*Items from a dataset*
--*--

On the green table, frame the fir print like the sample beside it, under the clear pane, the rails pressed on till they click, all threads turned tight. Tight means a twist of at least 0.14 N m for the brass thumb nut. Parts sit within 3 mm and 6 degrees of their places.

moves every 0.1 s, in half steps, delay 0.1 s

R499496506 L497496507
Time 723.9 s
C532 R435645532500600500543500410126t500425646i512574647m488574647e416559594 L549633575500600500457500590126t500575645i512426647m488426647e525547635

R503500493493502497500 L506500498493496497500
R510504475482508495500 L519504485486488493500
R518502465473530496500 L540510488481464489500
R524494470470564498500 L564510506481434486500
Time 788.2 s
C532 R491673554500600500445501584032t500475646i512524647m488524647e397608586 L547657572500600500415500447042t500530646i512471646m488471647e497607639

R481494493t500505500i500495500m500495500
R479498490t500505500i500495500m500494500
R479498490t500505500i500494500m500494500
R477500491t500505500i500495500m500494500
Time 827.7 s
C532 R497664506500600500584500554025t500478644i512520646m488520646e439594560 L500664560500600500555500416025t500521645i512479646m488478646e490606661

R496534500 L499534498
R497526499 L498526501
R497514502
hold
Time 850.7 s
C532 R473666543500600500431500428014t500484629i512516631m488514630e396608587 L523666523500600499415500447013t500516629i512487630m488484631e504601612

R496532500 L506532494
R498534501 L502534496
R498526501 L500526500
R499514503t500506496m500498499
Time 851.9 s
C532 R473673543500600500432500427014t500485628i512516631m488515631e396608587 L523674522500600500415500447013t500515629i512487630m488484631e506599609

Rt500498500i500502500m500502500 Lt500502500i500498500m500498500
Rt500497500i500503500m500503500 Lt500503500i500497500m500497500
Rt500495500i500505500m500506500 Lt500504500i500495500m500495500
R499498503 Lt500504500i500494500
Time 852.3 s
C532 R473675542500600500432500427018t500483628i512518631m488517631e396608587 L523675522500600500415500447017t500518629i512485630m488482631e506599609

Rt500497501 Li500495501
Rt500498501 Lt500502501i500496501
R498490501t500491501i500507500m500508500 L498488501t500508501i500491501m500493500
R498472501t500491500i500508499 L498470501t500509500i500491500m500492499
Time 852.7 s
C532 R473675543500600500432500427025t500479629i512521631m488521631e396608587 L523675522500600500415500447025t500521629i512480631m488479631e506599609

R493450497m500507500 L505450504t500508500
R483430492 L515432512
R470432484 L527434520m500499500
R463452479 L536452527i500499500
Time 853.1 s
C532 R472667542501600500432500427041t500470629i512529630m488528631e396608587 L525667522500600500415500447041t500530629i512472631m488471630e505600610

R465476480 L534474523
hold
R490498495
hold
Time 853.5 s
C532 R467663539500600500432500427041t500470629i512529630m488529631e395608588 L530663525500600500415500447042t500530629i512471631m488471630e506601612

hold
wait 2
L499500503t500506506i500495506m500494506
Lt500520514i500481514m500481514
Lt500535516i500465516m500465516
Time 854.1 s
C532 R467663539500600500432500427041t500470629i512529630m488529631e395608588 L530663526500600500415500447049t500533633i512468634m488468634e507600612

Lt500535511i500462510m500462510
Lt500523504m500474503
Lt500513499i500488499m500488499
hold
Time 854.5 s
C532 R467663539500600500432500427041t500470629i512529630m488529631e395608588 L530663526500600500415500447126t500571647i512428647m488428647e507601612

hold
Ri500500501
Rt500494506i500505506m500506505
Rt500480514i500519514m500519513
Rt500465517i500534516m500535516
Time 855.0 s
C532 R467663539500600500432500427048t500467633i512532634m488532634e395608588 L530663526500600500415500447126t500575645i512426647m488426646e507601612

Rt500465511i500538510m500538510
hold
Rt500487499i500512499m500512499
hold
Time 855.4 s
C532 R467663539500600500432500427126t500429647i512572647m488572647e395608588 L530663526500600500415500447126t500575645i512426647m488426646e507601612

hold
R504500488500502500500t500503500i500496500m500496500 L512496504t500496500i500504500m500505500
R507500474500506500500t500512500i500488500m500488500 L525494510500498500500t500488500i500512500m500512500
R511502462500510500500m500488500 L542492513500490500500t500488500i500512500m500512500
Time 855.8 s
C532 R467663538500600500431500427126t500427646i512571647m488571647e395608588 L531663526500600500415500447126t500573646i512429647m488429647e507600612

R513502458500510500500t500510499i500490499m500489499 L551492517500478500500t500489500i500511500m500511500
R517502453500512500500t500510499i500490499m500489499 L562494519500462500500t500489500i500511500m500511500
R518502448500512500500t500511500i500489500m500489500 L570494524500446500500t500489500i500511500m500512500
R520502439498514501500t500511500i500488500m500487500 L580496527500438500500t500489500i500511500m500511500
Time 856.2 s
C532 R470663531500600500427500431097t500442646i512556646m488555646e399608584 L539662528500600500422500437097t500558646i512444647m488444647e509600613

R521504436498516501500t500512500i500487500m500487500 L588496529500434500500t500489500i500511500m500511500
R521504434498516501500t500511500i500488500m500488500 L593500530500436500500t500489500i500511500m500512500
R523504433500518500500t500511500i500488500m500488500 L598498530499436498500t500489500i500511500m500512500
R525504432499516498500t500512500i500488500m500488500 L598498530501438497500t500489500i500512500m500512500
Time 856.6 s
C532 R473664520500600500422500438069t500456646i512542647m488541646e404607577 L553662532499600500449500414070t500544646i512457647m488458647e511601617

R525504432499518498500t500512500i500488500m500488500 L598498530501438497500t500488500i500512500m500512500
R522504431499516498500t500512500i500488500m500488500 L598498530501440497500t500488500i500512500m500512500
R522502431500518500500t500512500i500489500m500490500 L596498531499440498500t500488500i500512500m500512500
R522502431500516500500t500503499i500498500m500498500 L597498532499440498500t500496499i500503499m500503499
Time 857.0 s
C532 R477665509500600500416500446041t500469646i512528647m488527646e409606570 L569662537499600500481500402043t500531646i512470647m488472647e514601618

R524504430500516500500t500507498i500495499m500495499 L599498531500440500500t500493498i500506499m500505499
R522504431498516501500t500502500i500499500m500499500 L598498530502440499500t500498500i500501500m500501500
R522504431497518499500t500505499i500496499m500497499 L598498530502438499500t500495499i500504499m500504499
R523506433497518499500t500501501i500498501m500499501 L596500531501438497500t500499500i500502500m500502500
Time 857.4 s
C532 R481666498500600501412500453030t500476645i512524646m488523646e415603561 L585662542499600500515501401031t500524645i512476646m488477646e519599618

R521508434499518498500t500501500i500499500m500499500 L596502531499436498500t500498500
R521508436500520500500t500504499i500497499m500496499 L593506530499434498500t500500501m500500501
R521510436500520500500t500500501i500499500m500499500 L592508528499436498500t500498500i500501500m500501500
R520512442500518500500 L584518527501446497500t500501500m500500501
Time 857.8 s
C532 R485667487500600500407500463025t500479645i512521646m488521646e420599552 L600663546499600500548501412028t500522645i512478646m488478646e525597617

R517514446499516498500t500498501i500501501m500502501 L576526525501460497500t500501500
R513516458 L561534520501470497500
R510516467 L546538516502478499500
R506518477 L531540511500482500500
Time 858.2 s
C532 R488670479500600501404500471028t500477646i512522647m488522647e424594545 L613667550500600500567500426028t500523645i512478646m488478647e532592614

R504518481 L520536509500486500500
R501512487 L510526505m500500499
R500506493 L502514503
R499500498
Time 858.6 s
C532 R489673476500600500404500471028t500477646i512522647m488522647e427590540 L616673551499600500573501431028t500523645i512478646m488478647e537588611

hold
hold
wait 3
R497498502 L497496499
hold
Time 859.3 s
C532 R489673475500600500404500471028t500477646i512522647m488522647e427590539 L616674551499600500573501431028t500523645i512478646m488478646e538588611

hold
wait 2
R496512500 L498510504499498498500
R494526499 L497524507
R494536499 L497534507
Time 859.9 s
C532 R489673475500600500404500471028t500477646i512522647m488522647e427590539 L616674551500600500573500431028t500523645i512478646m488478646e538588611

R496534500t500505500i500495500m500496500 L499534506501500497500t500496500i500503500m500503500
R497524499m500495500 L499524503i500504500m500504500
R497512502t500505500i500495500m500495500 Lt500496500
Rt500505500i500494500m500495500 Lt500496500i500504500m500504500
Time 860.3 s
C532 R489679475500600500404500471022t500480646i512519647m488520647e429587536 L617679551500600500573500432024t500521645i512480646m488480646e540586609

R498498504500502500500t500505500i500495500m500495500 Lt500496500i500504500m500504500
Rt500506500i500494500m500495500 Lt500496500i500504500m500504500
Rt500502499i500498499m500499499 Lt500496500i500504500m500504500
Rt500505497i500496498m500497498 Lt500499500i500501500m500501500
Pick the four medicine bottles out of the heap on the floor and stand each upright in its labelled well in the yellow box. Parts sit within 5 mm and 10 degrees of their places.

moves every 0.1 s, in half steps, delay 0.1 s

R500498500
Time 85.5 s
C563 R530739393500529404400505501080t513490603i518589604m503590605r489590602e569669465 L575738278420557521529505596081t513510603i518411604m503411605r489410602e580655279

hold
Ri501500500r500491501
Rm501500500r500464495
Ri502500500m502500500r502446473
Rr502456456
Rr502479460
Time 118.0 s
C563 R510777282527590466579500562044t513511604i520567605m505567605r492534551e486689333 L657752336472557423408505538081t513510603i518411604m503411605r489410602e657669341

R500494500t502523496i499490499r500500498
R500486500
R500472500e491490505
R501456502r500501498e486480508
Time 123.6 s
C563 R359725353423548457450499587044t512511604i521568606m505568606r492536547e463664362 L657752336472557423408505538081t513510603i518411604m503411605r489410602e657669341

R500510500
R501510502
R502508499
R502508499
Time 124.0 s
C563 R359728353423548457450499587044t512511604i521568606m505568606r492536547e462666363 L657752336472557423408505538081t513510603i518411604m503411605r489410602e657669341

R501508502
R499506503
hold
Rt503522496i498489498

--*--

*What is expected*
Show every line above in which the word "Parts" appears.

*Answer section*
On the green table, frame the fir print like the sample beside it, under the clear pane, the rails pressed on till they click, all threads turned tight. Tight means a twist of at least 0.14 N m for the brass thumb nut. Parts sit within 3 mm and 6 degrees of their places.
Pick the four medicine bottles out of the heap on the floor and stand each upright in its labelled well in the yellow box. Parts sit within 5 mm and 10 degrees of their places.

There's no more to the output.